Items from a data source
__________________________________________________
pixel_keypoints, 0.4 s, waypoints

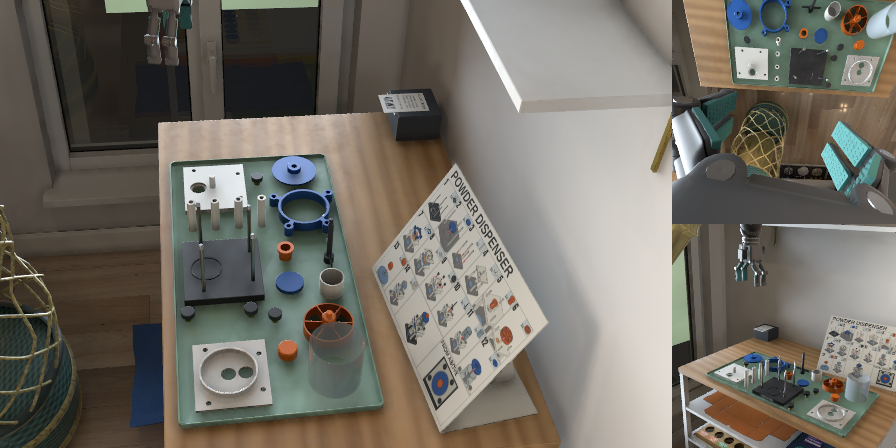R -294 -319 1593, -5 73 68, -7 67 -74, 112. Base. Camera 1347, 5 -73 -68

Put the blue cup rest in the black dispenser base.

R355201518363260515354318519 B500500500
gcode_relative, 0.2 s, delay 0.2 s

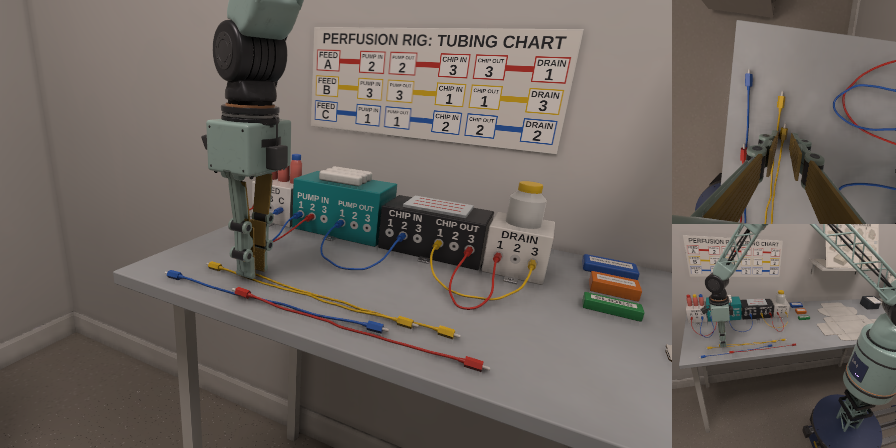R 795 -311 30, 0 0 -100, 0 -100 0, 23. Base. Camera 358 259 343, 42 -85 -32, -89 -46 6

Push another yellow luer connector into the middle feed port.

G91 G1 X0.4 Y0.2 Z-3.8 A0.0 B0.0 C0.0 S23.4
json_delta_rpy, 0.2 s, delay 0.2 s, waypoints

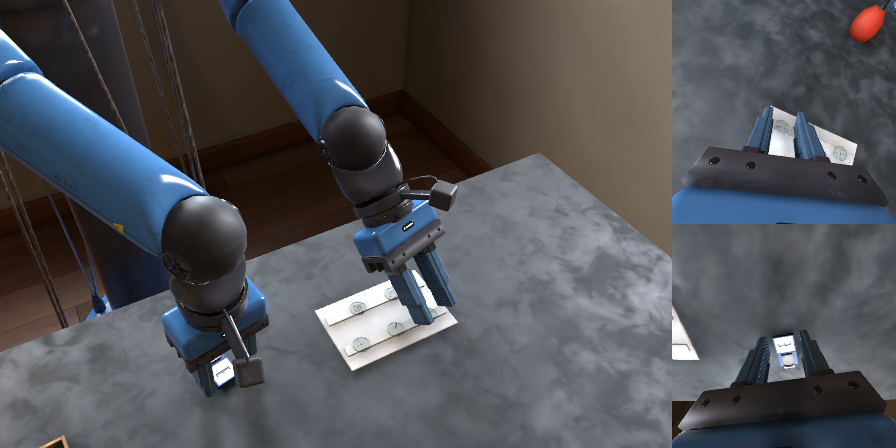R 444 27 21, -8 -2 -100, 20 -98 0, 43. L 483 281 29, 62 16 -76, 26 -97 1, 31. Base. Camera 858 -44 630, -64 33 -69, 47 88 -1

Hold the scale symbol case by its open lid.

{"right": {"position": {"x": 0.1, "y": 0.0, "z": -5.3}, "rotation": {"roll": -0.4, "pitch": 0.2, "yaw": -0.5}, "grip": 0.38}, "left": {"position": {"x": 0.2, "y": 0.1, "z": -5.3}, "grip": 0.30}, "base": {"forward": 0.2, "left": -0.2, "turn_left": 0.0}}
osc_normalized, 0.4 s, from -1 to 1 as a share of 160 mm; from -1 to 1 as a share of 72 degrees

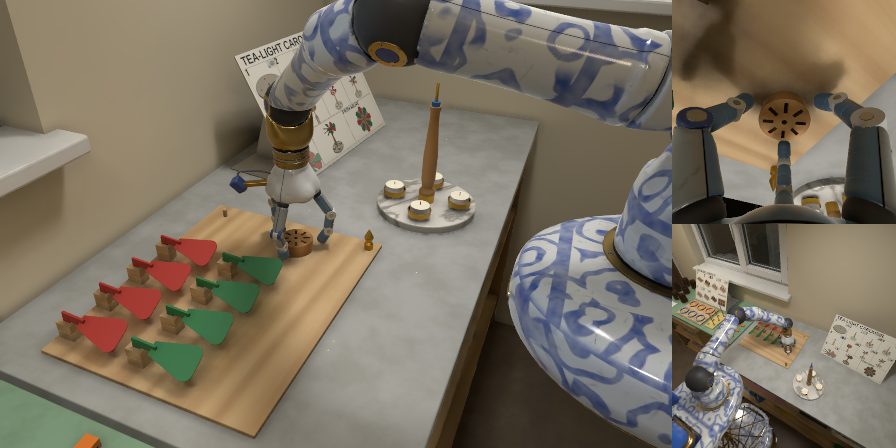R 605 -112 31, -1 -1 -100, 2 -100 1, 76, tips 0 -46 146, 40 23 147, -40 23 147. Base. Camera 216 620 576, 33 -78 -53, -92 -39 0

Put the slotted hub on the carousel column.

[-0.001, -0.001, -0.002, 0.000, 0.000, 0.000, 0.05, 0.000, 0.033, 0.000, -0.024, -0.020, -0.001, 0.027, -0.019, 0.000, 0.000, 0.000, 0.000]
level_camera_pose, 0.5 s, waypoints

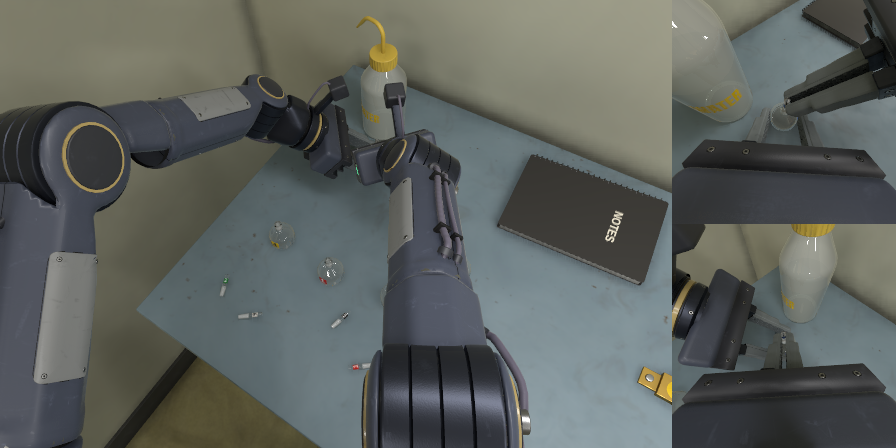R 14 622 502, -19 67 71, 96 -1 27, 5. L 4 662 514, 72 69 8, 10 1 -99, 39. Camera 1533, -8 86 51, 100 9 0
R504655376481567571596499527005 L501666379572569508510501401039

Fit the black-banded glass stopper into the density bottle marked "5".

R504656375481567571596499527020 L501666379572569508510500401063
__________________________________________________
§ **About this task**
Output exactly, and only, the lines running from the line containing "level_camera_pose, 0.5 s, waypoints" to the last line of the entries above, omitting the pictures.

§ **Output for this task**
level_camera_pose, 0.5 s, waypoints

R 14 622 502, -19 67 71, 96 -1 27, 5. L 4 662 514, 72 69 8, 10 1 -99, 39. Camera 1533, -8 86 51, 100 9 0
R504655376481567571596499527005 L501666379572569508510501401039

Fit the black-banded glass stopper into the density bottle marked "5".

R504656375481567571596499527020 L501666379572569508510500401063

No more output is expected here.